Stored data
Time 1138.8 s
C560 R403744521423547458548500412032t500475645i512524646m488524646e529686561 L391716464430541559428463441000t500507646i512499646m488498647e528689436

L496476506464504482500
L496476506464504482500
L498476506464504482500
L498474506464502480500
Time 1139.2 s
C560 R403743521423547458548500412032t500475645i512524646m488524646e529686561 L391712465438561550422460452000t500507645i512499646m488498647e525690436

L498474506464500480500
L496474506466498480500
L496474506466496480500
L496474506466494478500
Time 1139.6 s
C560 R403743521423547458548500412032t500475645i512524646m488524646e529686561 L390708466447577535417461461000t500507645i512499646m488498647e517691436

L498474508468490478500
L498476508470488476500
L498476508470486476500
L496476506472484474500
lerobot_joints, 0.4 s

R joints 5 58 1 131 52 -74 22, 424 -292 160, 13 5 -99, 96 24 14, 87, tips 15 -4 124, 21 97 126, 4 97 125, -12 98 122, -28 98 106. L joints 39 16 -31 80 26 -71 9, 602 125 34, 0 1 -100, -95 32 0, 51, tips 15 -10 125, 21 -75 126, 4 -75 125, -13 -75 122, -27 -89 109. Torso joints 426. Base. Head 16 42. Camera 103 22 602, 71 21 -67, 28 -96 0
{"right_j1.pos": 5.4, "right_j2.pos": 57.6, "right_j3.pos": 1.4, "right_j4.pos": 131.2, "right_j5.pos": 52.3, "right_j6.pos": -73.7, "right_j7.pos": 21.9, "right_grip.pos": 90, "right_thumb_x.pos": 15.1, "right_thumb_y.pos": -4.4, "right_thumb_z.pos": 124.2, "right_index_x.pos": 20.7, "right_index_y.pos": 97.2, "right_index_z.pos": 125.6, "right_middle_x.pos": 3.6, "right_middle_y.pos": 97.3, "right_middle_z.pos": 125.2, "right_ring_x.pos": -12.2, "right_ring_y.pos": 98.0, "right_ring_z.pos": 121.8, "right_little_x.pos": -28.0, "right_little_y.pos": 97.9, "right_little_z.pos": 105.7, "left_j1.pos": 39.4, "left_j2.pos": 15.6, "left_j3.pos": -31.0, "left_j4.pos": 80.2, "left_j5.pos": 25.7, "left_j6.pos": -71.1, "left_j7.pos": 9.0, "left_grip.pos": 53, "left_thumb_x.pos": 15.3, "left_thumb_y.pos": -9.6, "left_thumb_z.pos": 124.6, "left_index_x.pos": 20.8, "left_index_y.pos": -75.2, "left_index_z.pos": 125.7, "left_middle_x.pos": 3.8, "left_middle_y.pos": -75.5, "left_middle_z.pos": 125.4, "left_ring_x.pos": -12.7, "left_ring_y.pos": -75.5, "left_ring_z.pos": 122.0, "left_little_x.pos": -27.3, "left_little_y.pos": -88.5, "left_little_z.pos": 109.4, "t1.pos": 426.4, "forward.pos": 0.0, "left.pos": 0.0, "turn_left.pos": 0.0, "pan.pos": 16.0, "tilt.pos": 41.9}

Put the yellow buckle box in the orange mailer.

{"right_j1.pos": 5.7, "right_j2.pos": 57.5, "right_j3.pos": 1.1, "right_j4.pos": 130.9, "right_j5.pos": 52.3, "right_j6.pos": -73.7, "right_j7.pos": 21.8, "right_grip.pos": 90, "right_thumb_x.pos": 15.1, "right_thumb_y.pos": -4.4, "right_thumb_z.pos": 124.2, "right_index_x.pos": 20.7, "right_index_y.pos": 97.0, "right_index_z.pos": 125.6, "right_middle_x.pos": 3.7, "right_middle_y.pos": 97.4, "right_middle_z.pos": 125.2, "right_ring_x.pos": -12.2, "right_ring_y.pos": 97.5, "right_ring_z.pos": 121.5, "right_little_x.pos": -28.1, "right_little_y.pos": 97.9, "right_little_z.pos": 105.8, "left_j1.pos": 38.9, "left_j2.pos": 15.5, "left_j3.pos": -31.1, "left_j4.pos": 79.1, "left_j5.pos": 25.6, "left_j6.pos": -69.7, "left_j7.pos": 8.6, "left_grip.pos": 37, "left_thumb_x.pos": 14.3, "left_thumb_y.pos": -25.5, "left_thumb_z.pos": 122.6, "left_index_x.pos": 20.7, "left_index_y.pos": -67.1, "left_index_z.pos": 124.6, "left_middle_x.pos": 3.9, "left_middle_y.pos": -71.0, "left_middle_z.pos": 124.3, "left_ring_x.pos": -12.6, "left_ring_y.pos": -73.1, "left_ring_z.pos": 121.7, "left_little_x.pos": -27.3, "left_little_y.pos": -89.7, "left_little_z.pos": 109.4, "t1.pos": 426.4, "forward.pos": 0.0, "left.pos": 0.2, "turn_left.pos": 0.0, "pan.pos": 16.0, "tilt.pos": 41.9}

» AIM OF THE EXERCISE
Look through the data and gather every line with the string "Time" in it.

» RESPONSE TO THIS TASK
Time 1138.8 s
Time 1139.2 s
Time 1139.6 s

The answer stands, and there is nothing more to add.